Tuesday, February 27, 2007

Speaking of Manifestos

[posted by Callimachus]

Daniel Drezner notes a James Galbraith essay in The Nation urging progressives to "move on" on the issue of globalization and fight the good fight on the new field, rather than trying to turn back clocks (that probably were manufactured in Malaysia).

Galbraith writes:

The facts are clear: NAFTA is a done deal, and China is a success story we have to live with. Progressives need a trade narrative that moves past these two issues. Broadly, this means accepting manufactured imports and dropping the idea that we can control--or that it matters much--who assembles television sets or stitches shirts. Standards to guard against flagrant abuses such as child and prison labor are fine, but it's an illusion to think they will, or should, dent the flow of goods from China. A progressive trade agenda should focus, instead, on building stronger world markets for our exports, and in ways that do not trample on the needs and rights of poor people in poor countries. That should provide plenty of room for future fights with free-trade absolutists.
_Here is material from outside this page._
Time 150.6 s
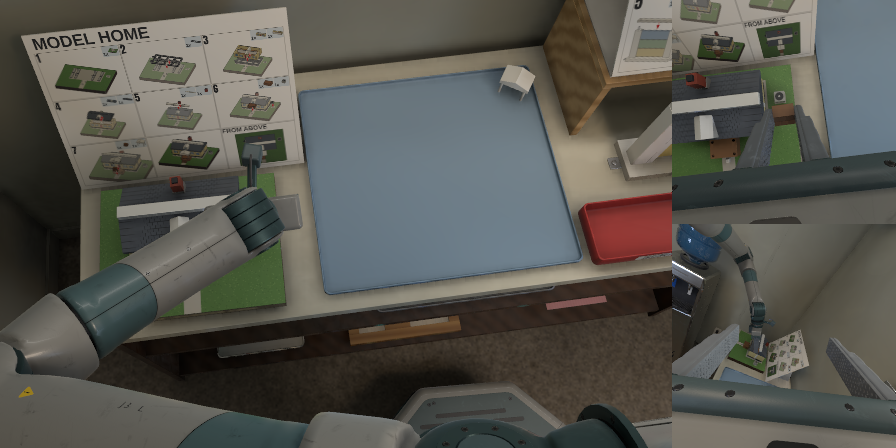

Drezner finds Galbraith's last line a little too rosy.

The problem is that there is plenty of room for division within Galbraith's forumlation of the progressive trade agenda: "building stronger world markets for our exports, and in ways that do not trample on the needs and rights of poor people in poor countries." The former requires enforcing intellectual property rights, because they are at the root of much of what the United States currently exports. Progressives, however, would no doubt argue that the latter requires dropping IPR enforcement altogether.

Still, though, he (and I) think this would be a wise change of tactics. "Given the current standards of trade discourse," he adds, "...I should shut up and just encourage all progressives to read Galbraith." It will be difficult for national-level Democratic politicians to follow, however, because of the party's ties to what's left of the labor unions. Which traditionally have been deeply conservative forces in America.